RUSH: — and they can’t do anything wrong and then we love it when they fall. I didn’t say it’s new. I said, this is part of Americana.

CALLER: Well, yeah, but in some instances it is really undeserved.

RUSH: So is a lot of stuff.

CALLER: I know.

RUSH: So is a lot of stuff.

CALLER: I know.

RUSH: You said Maris. I know exactly what you’re talking about. Maris, that was 1961, chasing Babe Ruth’s home run record, and he was committing two sins. He was going against Babe Ruth, of course, and then Mickey Mantle was also in the chase. Mantle was beloved and popular, and that’s as much Maris’ problem as Babe Ruth was, was that the Yankee fans thought if anybody is going to do it, it’d have it be The Mickster, Mickey Mantle. So these are… (interruption)
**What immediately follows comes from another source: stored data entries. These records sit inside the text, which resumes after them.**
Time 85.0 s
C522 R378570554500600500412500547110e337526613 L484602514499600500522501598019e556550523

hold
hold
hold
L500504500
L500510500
Snerdley just shouted,. “They ruined Roger Maris’s life.” They made it miserable in a lot of ways. But he ended up with an Anheuser-Busch distributorship. That ain’t bad, especially in the ’80s. That ain’t bad. When he had one that was the ticket, to be the Budweiser distributor where he lived. I think his family was in Florida, so forth. But we do, folks, it’s just… I don’t care whether they’re Hollywood actors or actresses or sports figures, it is part of Americana.

We take people. They exhibit talent or ability that none of us could ever do anything but dream of, and then they do it consistently, and they become unique and special, and we create stories around them, and we assume that nothing in their lives is going wrong ever. They’ve got perfect wives. They’ve got perfect kids. They have all the money in the world. They get to go wherever they want to go, whenever, and whenever they go there everybody loves them. It’s perfect!

And that just can’t last.

We’re not going to let that last. We’ll give them five or six years at that, and then they gotta come down. They have to fall, because the rest of us have to have to at some point get our self-esteem back. We cannot sit here and continue to beat up ourselves and let them tell us how inferior we are compared to them. We have to bring them down so that we feel better about ourselves. And that’s not a criticism. That’s a sociological study. This is what happens. It’s Americana, and she’s right.

It’s not unique.

It’s not something new.

The details of each individual fall from grace are perhaps unique. Brady’s story is different from some others. But it is inescapably Americana. (interruption) What are you frowning at me for? The other day when I made this point, you agreed with me. (interruption) Oh, some people do! (interruption) Are you kidding me? You don’t think there are people relishing in Brady’s fall because it makes them feel better about themselves? You don’t know human nature like I do if you don’t understand that’s part of it. Some people… Hell, yes! Why do you think people fall for raising taxes on the rich when they know it doesn’t help them because it’s punishing them. Makes them feel better. Anyway, thank you, Jackie, for the call.